Neuroscientists from University of Florida investigate plasma proteins’ influence on peripheral and central inflammation in depression.
Peripheral blood C-reactive protein (CRP) is a biomarker used clinically to measure systemic inflammation. Patients with major depressive disorder (MDD) show increased amounts of CRP. Increased peripheral blood CRP in MDD has been associated with altered reward circuitry, which has to do with the neural structures responsible for desires, motivation, associative learning including positive reinforcement and classical conditioning, positive emotions, and more. This has also been associated with increased brain glutamate, an excitatory neurotransmitter in the vertebrate nervous system, related to symptoms of anhedonia, which affects a person’s ability to feel pleasure.
The relationship between peripheral CRP and other peripheral and central markers of inflammation in depressed patients has not been established prior to this study.

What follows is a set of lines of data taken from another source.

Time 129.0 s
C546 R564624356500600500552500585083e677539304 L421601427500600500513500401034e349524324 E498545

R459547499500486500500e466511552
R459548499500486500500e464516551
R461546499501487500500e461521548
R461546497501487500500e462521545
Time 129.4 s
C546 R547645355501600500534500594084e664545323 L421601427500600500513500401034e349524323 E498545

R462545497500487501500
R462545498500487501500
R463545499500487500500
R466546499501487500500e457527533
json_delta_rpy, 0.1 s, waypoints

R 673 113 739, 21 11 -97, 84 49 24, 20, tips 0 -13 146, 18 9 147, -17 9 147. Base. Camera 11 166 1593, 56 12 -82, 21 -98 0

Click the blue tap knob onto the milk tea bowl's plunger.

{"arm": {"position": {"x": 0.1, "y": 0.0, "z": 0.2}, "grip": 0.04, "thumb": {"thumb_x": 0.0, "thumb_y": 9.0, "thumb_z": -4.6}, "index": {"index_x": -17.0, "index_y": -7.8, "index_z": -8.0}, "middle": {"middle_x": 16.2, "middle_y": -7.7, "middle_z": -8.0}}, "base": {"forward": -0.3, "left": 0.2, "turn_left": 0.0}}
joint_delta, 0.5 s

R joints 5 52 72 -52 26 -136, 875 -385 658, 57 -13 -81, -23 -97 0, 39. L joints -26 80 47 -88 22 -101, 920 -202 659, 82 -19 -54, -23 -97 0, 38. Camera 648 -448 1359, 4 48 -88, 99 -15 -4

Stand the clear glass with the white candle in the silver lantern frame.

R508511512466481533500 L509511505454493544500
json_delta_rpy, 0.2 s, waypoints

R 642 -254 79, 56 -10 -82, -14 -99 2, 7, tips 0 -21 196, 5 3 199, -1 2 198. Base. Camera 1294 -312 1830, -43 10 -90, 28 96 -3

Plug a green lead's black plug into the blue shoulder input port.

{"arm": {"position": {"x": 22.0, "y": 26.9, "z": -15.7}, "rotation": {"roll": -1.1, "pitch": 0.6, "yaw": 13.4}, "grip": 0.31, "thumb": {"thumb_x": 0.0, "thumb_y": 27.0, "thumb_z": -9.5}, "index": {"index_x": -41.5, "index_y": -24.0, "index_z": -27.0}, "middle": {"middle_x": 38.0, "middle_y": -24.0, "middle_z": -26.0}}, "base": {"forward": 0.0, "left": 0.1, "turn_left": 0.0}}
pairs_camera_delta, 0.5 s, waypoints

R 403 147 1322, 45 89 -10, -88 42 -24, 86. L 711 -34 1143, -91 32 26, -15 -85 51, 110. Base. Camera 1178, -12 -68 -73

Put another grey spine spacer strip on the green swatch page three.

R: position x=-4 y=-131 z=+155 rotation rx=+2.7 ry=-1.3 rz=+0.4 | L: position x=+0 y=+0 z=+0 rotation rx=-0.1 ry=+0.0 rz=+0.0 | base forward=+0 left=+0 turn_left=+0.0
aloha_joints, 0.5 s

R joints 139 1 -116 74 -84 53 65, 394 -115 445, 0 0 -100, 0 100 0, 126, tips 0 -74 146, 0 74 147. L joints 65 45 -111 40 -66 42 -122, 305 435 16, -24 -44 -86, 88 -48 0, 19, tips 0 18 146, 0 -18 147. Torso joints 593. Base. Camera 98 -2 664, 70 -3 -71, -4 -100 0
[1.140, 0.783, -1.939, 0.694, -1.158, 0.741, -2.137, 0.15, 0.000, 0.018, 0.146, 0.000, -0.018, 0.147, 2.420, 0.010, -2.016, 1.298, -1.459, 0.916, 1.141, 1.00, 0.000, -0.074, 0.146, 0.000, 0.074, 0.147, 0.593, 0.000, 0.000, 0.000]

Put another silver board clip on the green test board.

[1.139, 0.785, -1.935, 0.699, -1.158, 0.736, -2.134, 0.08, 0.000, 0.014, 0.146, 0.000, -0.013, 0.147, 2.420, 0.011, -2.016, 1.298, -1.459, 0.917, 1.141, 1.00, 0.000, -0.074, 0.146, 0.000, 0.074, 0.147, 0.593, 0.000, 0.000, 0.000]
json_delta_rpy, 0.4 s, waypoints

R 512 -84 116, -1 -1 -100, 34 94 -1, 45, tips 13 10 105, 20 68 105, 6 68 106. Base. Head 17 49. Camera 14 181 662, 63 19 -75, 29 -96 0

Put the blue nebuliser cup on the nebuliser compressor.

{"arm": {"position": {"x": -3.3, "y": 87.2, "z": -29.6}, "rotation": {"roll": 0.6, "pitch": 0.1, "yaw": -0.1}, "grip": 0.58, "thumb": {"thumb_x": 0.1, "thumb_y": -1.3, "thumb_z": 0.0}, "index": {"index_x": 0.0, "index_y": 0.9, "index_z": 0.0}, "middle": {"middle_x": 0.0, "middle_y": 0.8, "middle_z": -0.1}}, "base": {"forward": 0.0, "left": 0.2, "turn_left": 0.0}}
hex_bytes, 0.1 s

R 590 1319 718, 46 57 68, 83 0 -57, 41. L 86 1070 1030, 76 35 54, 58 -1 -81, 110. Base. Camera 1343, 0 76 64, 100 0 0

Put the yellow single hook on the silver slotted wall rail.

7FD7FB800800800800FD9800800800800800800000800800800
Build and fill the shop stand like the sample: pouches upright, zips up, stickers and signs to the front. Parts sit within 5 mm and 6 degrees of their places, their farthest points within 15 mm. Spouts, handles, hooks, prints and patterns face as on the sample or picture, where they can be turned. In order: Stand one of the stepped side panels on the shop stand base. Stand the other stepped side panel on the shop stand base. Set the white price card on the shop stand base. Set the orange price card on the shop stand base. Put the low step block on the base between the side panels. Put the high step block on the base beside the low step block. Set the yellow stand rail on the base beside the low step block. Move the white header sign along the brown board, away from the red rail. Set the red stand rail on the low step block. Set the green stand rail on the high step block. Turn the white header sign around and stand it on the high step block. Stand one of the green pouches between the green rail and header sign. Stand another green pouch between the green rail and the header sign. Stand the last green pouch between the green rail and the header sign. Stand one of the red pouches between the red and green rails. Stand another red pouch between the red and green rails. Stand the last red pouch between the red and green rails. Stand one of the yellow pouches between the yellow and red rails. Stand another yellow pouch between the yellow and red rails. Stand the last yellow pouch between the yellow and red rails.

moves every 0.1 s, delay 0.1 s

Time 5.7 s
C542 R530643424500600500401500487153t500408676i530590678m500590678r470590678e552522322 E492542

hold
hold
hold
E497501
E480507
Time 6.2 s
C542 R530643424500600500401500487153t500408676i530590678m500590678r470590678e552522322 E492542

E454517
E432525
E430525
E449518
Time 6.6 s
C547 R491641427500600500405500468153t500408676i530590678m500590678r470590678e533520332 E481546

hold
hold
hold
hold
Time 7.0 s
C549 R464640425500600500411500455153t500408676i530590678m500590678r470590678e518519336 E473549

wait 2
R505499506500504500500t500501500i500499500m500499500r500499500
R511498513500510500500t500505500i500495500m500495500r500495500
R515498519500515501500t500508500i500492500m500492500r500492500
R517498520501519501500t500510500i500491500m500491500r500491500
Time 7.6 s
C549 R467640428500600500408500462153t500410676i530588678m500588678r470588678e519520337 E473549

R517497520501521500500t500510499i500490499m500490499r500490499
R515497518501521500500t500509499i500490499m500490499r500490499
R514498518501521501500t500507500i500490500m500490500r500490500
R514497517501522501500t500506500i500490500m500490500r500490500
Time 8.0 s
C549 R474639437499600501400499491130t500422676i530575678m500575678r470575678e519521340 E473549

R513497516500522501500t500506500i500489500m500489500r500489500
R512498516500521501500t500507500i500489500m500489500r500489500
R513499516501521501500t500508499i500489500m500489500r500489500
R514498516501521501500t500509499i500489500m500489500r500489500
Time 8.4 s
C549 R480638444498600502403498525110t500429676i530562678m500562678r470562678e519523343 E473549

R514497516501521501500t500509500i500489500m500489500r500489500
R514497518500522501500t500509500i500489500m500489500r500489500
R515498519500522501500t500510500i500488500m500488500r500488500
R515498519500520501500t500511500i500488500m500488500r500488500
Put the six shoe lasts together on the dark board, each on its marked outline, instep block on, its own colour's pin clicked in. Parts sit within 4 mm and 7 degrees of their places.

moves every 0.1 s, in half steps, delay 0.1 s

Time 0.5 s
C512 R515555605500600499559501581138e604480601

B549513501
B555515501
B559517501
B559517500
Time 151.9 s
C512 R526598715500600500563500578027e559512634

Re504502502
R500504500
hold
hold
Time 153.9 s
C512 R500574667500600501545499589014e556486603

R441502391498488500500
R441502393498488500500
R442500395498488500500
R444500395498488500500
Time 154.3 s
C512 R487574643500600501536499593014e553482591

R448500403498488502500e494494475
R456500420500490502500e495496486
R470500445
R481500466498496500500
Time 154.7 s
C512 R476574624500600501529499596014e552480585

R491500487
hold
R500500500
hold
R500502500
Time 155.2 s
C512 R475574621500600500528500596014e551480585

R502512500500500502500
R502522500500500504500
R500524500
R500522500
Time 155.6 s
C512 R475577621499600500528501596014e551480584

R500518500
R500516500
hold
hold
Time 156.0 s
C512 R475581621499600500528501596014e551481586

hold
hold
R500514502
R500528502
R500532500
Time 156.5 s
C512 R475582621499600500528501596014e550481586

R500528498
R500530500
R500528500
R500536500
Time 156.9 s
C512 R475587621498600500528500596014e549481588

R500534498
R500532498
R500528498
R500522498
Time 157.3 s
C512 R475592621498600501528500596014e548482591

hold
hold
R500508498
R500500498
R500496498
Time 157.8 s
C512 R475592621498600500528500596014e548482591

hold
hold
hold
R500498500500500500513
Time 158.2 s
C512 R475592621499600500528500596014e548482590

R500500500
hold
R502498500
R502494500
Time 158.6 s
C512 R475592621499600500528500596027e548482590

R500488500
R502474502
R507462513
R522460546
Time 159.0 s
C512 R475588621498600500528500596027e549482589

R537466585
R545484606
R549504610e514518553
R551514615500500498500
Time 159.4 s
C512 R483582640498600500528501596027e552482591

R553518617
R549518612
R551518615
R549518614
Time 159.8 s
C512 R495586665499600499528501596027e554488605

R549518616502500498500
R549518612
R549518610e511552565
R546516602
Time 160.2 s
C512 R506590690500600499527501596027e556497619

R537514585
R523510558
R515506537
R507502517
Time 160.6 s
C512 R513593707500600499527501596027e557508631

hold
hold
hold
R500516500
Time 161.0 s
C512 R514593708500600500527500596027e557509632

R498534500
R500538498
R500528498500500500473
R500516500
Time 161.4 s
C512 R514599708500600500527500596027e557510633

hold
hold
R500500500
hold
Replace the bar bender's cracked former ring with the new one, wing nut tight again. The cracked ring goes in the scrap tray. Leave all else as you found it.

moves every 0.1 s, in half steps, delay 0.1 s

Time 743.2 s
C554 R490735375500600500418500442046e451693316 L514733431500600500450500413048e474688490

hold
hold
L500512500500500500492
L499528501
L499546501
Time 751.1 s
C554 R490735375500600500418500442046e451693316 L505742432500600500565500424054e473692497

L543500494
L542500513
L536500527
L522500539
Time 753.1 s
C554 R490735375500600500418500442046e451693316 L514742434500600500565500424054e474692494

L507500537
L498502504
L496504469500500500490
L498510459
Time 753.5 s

Plasma and CSF was collected from medically stable, currently unmedicated adult outpatients with MDD, and a strong correlation was found between plasma and CSF CRP. In turn, CSF CRP correlated with CSF cytokine receptors/antagonists. Clusters of CSF inflammatory markers were associated with high plasma CRP and correlated with depressive symptom severity. These correlation findings were found in the sample as a whole and particularly females.
“CRP appears to be a peripheral biomarker that reflects peripheral and central inflammation and seems well-suited for guiding immunotherapies targeting TNF and IL-6 in patients with MDD.”